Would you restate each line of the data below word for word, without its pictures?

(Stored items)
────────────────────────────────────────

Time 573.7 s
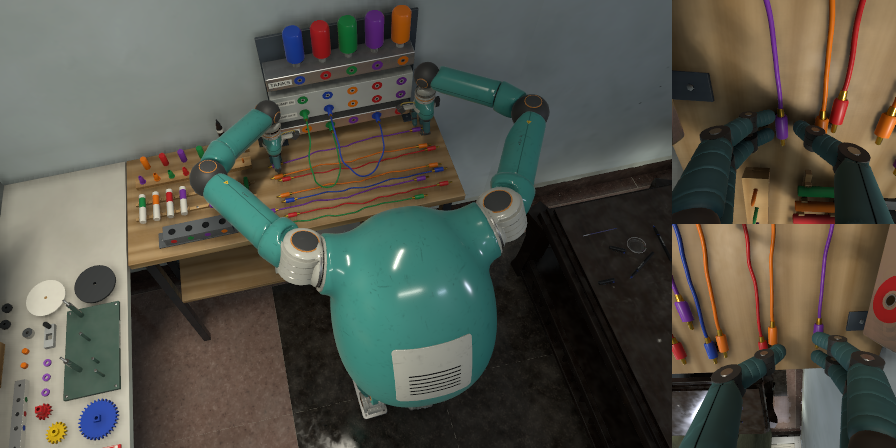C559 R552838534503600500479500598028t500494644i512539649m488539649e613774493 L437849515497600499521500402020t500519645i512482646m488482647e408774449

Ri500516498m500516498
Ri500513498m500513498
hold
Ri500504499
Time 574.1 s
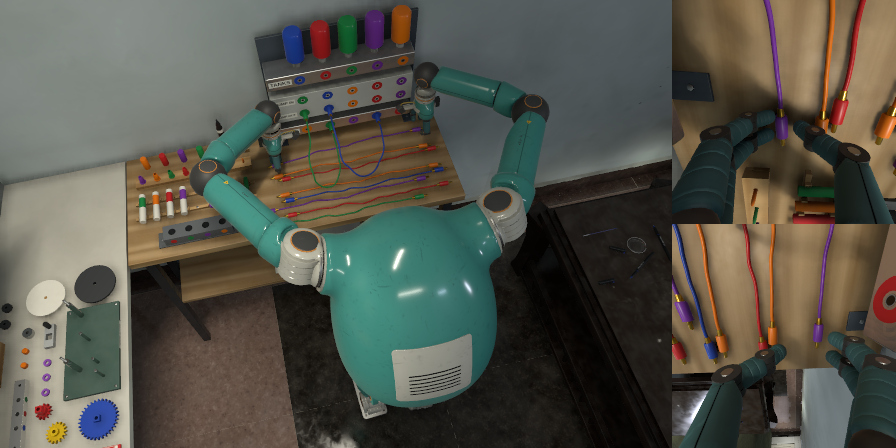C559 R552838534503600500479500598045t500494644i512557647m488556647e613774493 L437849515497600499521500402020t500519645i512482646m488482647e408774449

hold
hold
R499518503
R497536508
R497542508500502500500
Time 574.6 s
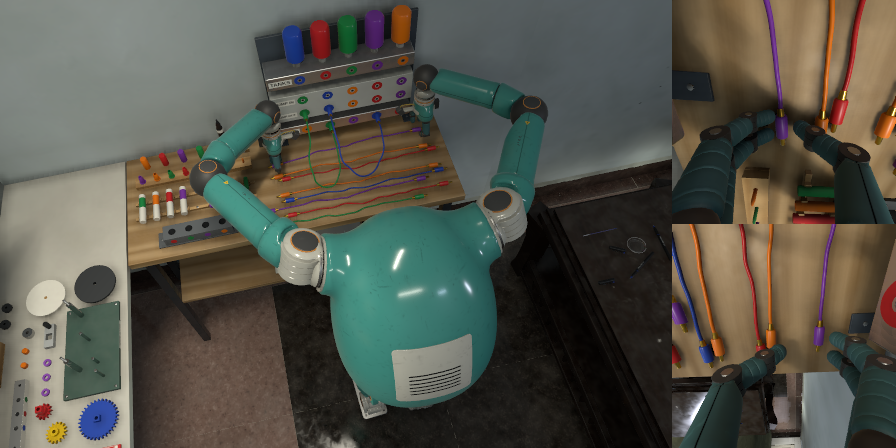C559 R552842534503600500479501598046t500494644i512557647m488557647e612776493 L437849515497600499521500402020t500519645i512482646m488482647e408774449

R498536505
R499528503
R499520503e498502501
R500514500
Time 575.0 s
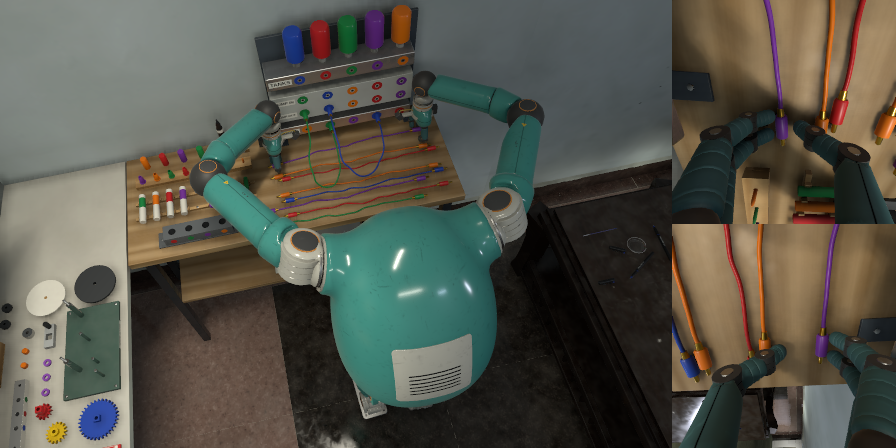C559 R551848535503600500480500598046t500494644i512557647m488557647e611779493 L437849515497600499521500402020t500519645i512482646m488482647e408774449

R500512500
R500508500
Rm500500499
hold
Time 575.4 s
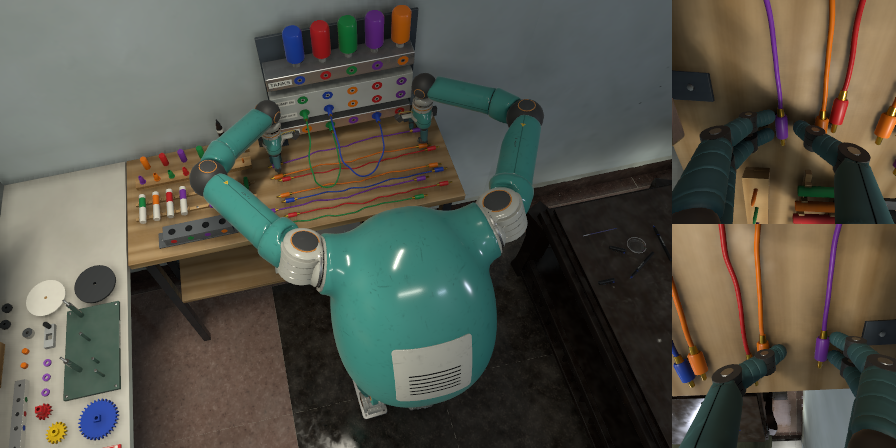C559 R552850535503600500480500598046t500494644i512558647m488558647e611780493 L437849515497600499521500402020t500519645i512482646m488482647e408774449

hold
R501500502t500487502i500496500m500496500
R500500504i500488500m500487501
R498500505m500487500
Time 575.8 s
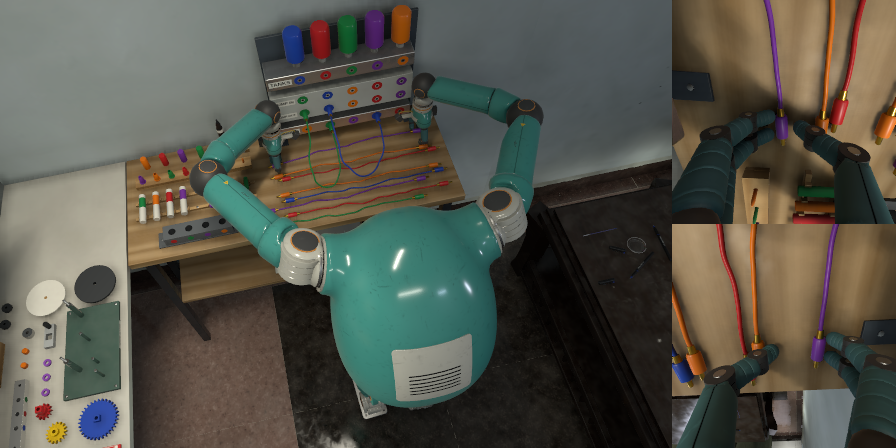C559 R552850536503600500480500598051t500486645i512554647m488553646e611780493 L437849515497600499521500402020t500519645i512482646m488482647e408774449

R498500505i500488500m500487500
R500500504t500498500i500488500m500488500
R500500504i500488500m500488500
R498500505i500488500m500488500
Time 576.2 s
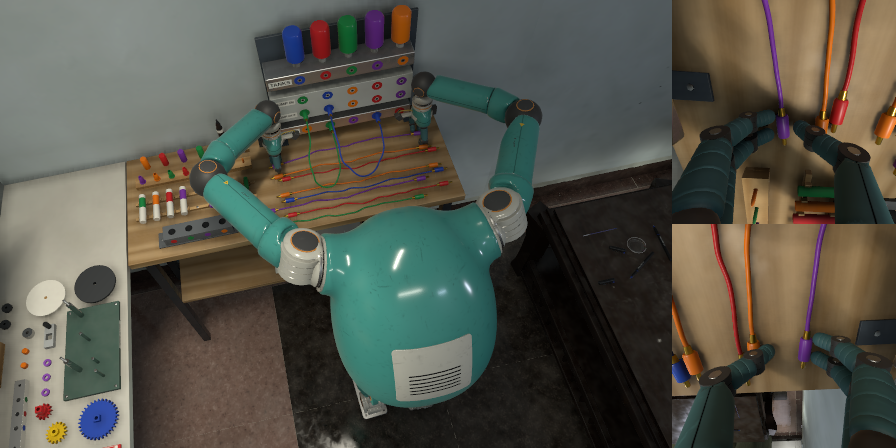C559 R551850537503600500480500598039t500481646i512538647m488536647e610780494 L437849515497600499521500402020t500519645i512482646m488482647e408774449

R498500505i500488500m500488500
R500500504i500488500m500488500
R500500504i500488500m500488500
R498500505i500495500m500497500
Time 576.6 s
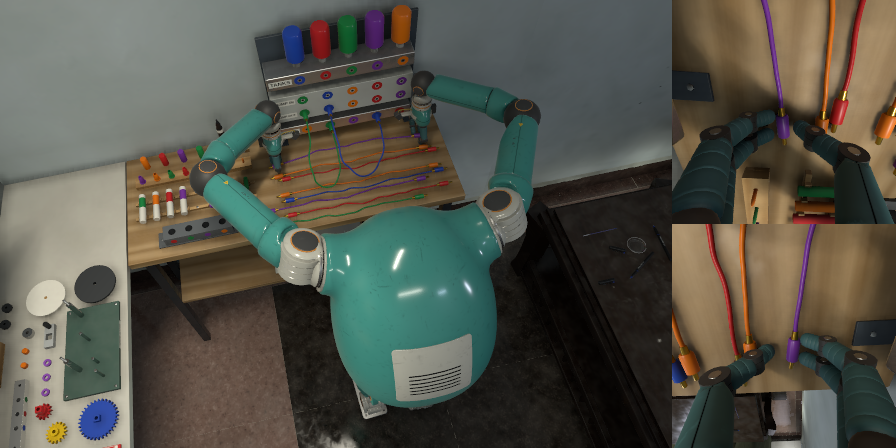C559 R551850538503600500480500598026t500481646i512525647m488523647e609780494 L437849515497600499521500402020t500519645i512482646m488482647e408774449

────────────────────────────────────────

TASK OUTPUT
Time 573.7 s
C559 R552838534503600500479500598028t500494644i512539649m488539649e613774493 L437849515497600499521500402020t500519645i512482646m488482647e408774449

Ri500516498m500516498
Ri500513498m500513498
hold
Ri500504499
Time 574.1 s
C559 R552838534503600500479500598045t500494644i512557647m488556647e613774493 L437849515497600499521500402020t500519645i512482646m488482647e408774449

hold
hold
R499518503
R497536508
R497542508500502500500
Time 574.6 s
C559 R552842534503600500479501598046t500494644i512557647m488557647e612776493 L437849515497600499521500402020t500519645i512482646m488482647e408774449

R498536505
R499528503
R499520503e498502501
R500514500
Time 575.0 s
C559 R551848535503600500480500598046t500494644i512557647m488557647e611779493 L437849515497600499521500402020t500519645i512482646m488482647e408774449

R500512500
R500508500
Rm500500499
hold
Time 575.4 s
C559 R552850535503600500480500598046t500494644i512558647m488558647e611780493 L437849515497600499521500402020t500519645i512482646m488482647e408774449

hold
R501500502t500487502i500496500m500496500
R500500504i500488500m500487501
R498500505m500487500
Time 575.8 s
C559 R552850536503600500480500598051t500486645i512554647m488553646e611780493 L437849515497600499521500402020t500519645i512482646m488482647e408774449

R498500505i500488500m500487500
R500500504t500498500i500488500m500488500
R500500504i500488500m500488500
R498500505i500488500m500488500
Time 576.2 s
C559 R551850537503600500480500598039t500481646i512538647m488536647e610780494 L437849515497600499521500402020t500519645i512482646m488482647e408774449

R498500505i500488500m500488500
R500500504i500488500m500488500
R500500504i500488500m500488500
R498500505i500495500m500497500
Time 576.6 s
C559 R551850538503600500480500598026t500481646i512525647m488523647e609780494 L437849515497600499521500402020t500519645i512482646m488482647e408774449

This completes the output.